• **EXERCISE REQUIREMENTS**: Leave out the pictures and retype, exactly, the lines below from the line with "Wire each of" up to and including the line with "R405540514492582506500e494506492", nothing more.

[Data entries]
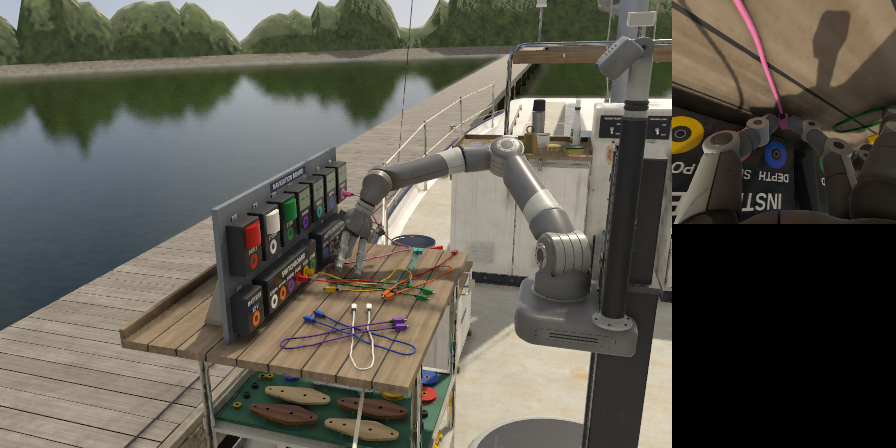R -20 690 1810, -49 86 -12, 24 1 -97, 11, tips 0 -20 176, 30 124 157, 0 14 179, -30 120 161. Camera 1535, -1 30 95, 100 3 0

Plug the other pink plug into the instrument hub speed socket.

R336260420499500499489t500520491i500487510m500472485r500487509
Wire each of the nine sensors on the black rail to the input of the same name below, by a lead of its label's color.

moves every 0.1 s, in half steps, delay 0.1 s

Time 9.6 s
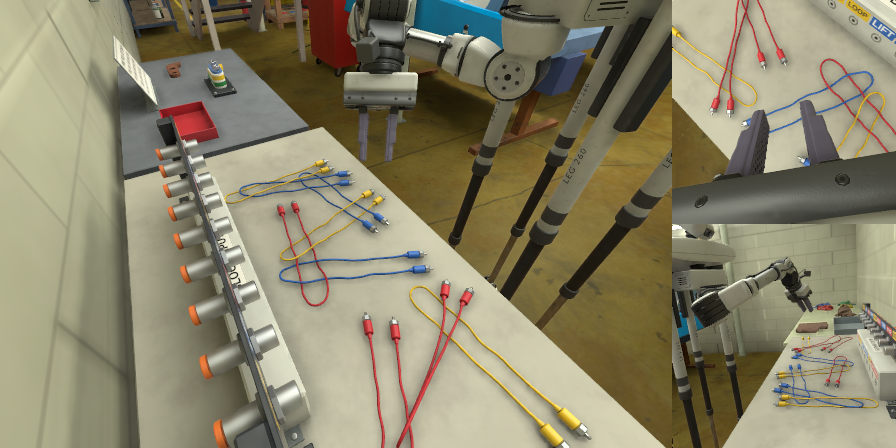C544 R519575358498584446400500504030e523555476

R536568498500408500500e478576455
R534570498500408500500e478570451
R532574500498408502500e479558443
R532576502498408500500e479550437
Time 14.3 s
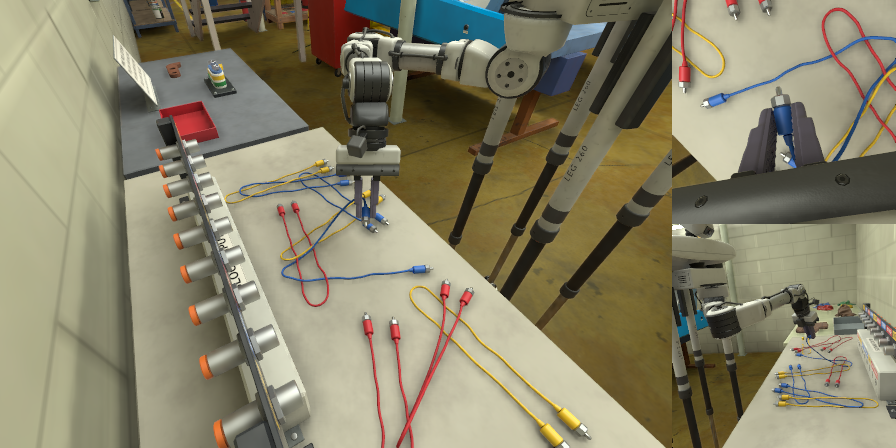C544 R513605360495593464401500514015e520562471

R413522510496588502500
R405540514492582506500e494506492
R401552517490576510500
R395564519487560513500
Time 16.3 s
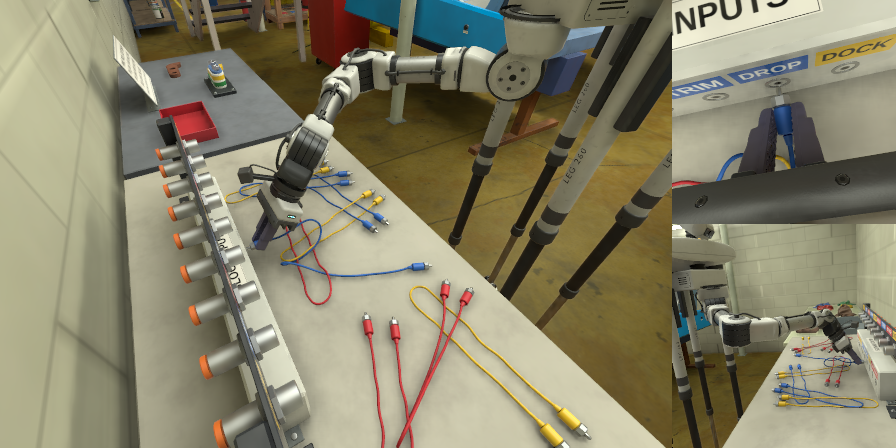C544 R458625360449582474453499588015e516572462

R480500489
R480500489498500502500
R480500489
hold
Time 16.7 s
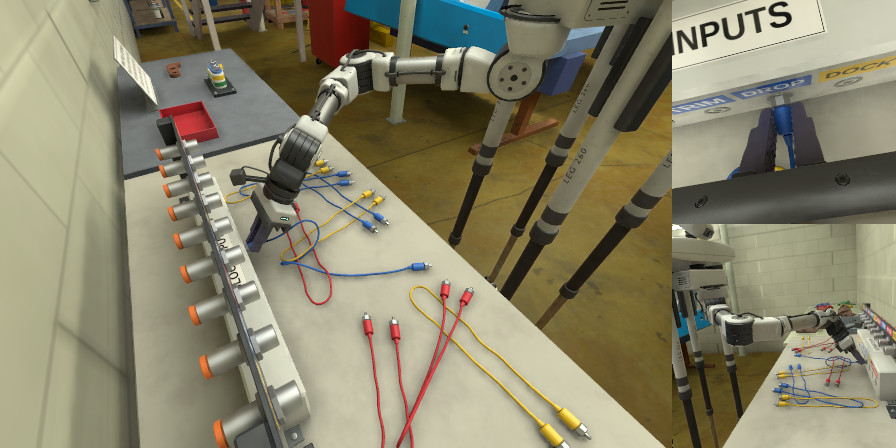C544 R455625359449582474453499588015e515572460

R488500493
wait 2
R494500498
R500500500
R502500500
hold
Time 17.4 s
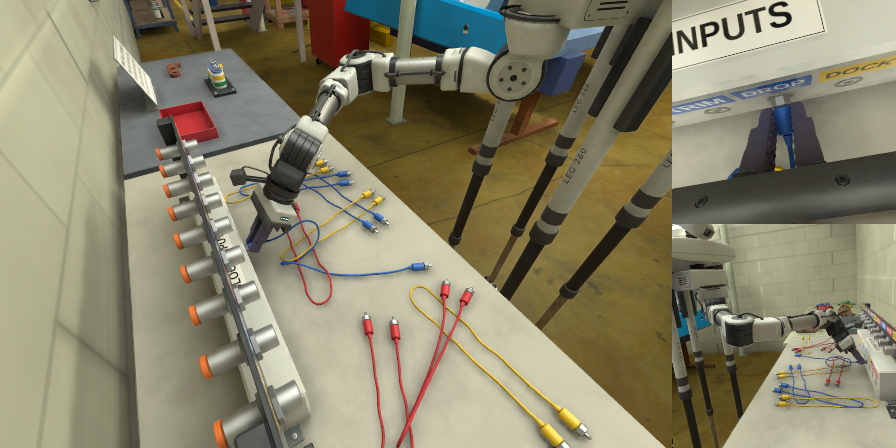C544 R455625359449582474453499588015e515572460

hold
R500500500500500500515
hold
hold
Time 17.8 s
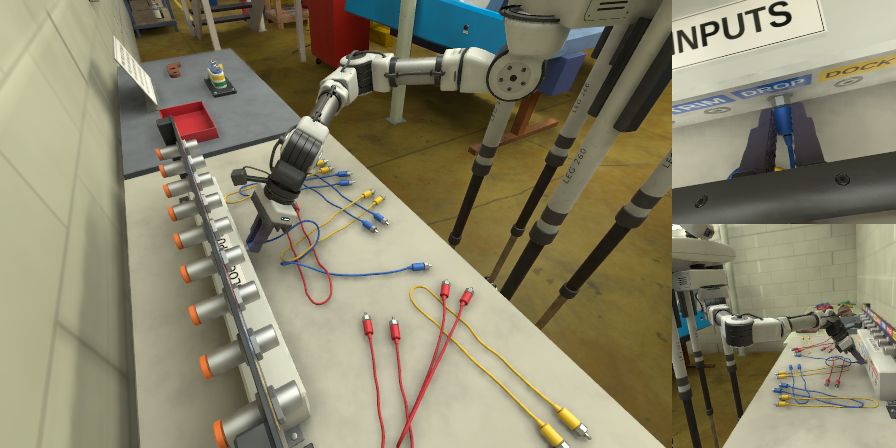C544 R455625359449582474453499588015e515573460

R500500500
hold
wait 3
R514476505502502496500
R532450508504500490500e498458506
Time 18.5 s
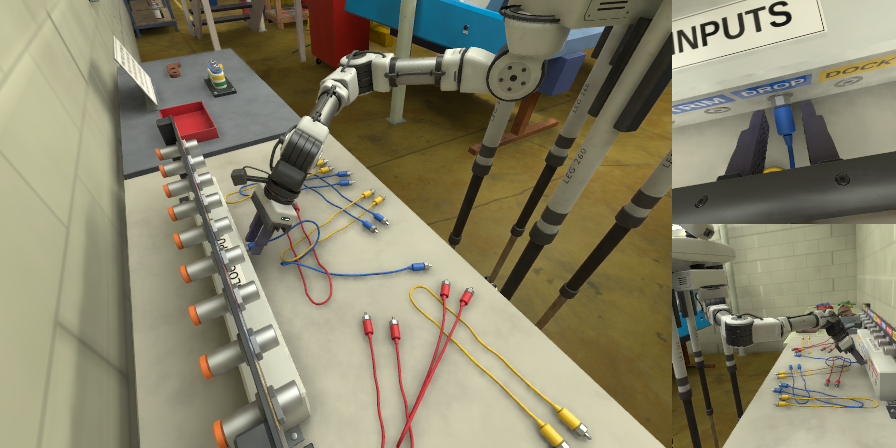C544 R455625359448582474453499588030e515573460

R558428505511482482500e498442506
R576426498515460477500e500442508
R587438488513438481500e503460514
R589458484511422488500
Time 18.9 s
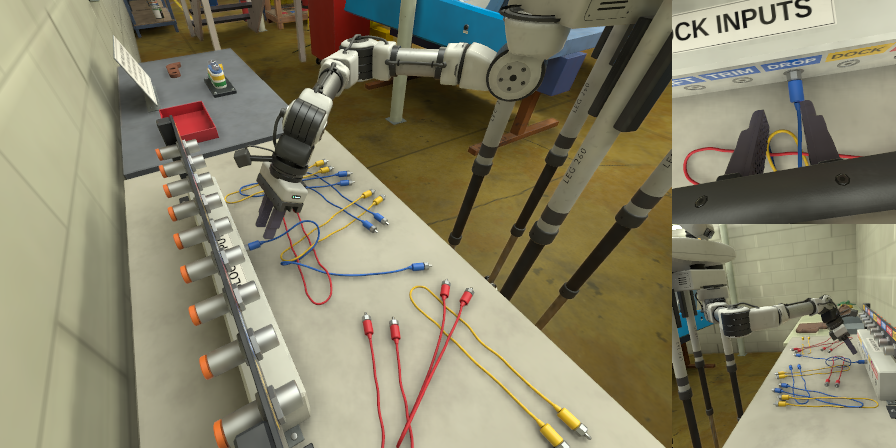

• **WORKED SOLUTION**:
Wire each of the nine sensors on the black rail to the input of the same name below, by a lead of its label's color.

moves every 0.1 s, in half steps, delay 0.1 s

Time 9.6 s
C544 R519575358498584446400500504030e523555476

R536568498500408500500e478576455
R534570498500408500500e478570451
R532574500498408502500e479558443
R532576502498408500500e479550437
Time 14.3 s
C544 R513605360495593464401500514015e520562471

R413522510496588502500
R405540514492582506500e494506492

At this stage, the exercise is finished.